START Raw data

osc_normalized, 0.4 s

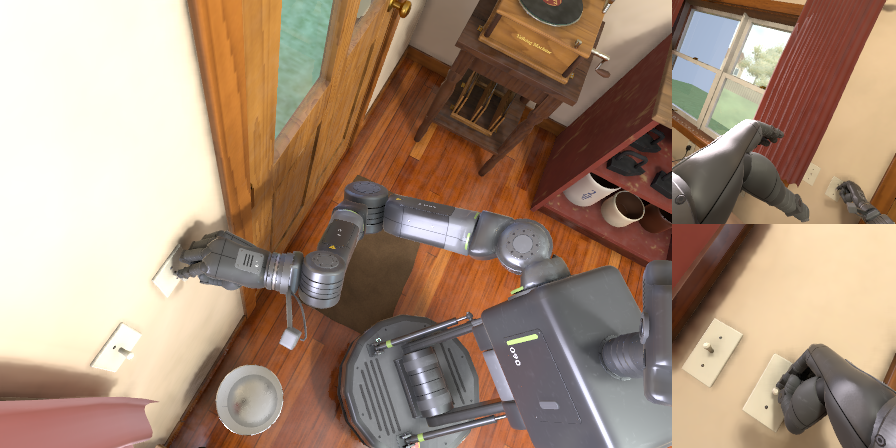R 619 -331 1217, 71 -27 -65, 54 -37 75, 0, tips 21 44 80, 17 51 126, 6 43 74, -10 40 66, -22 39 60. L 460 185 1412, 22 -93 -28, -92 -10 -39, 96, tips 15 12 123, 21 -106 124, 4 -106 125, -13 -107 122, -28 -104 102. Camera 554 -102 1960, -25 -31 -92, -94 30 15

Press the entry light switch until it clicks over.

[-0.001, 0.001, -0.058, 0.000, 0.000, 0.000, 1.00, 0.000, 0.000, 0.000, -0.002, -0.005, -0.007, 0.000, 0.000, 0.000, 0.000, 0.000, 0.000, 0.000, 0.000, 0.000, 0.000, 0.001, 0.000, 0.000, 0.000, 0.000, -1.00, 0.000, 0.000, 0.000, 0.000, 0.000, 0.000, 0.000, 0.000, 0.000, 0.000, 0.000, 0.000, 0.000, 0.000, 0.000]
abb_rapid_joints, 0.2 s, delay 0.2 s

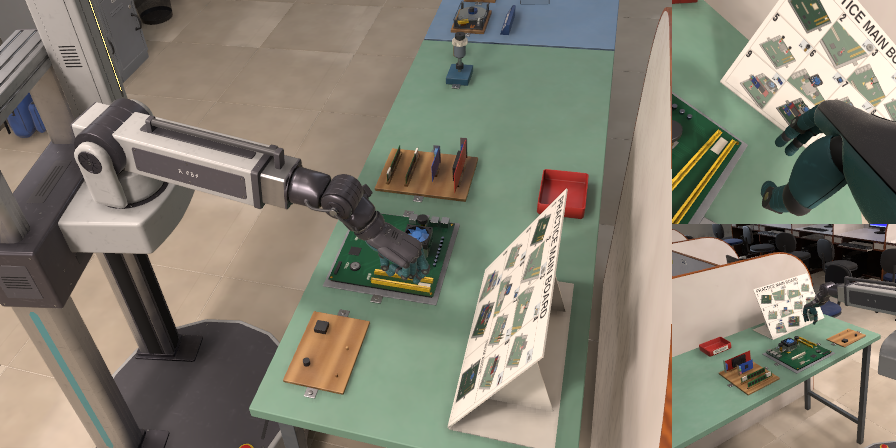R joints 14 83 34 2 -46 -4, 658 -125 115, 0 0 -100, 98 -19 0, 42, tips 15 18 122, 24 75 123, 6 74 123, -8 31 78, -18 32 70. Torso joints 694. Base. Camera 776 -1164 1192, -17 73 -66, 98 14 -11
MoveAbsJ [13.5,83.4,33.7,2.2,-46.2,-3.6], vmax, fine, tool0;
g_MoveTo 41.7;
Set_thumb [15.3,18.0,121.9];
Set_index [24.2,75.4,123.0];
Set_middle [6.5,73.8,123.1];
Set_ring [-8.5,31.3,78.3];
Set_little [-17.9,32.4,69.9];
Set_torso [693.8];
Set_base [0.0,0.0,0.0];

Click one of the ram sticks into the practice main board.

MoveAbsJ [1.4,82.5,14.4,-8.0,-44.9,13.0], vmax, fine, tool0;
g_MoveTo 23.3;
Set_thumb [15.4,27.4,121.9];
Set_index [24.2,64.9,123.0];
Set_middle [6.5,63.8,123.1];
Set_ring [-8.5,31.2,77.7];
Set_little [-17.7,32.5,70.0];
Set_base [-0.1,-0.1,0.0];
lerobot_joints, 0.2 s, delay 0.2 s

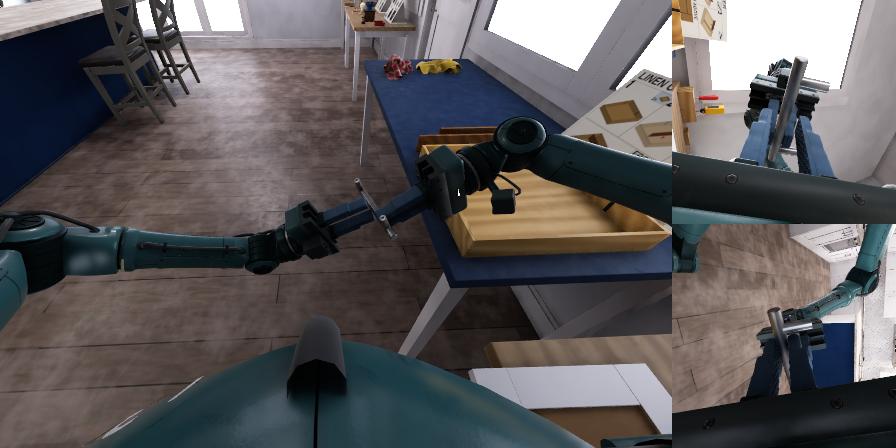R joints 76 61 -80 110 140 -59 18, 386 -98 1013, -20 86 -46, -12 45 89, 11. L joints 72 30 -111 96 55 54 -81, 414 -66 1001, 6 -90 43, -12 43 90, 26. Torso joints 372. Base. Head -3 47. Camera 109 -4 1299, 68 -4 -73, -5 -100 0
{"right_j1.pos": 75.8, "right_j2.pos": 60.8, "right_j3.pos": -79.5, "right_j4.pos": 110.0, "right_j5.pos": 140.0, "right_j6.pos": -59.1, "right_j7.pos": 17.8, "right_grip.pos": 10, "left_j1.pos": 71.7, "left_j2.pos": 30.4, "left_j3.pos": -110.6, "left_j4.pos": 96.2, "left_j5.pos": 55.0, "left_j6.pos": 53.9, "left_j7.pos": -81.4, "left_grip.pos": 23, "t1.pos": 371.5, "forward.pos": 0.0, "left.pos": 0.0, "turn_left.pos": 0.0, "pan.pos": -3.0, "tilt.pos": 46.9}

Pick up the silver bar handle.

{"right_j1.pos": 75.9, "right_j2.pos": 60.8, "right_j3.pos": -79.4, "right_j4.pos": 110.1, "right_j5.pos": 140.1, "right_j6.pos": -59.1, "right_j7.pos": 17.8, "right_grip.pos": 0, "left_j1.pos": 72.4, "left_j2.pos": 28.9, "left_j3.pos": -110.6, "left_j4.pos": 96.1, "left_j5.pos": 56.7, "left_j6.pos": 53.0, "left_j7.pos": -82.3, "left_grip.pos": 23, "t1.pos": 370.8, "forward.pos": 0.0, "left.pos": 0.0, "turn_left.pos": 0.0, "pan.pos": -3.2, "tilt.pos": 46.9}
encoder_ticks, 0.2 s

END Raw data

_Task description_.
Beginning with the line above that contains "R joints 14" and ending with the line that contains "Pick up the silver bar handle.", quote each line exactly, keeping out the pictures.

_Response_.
R joints 14 83 34 2 -46 -4, 658 -125 115, 0 0 -100, 98 -19 0, 42, tips 15 18 122, 24 75 123, 6 74 123, -8 31 78, -18 32 70. Torso joints 694. Base. Camera 776 -1164 1192, -17 73 -66, 98 14 -11
MoveAbsJ [13.5,83.4,33.7,2.2,-46.2,-3.6], vmax, fine, tool0;
g_MoveTo 41.7;
Set_thumb [15.3,18.0,121.9];
Set_index [24.2,75.4,123.0];
Set_middle [6.5,73.8,123.1];
Set_ring [-8.5,31.3,78.3];
Set_little [-17.9,32.4,69.9];
Set_torso [693.8];
Set_base [0.0,0.0,0.0];

Click one of the ram sticks into the practice main board.

MoveAbsJ [1.4,82.5,14.4,-8.0,-44.9,13.0], vmax, fine, tool0;
g_MoveTo 23.3;
Set_thumb [15.4,27.4,121.9];
Set_index [24.2,64.9,123.0];
Set_middle [6.5,63.8,123.1];
Set_ring [-8.5,31.2,77.7];
Set_little [-17.7,32.5,70.0];
Set_base [-0.1,-0.1,0.0];
lerobot_joints, 0.2 s, delay 0.2 s

R joints 76 61 -80 110 140 -59 18, 386 -98 1013, -20 86 -46, -12 45 89, 11. L joints 72 30 -111 96 55 54 -81, 414 -66 1001, 6 -90 43, -12 43 90, 26. Torso joints 372. Base. Head -3 47. Camera 109 -4 1299, 68 -4 -73, -5 -100 0
{"right_j1.pos": 75.8, "right_j2.pos": 60.8, "right_j3.pos": -79.5, "right_j4.pos": 110.0, "right_j5.pos": 140.0, "right_j6.pos": -59.1, "right_j7.pos": 17.8, "right_grip.pos": 10, "left_j1.pos": 71.7, "left_j2.pos": 30.4, "left_j3.pos": -110.6, "left_j4.pos": 96.2, "left_j5.pos": 55.0, "left_j6.pos": 53.9, "left_j7.pos": -81.4, "left_grip.pos": 23, "t1.pos": 371.5, "forward.pos": 0.0, "left.pos": 0.0, "turn_left.pos": 0.0, "pan.pos": -3.0, "tilt.pos": 46.9}

Pick up the silver bar handle.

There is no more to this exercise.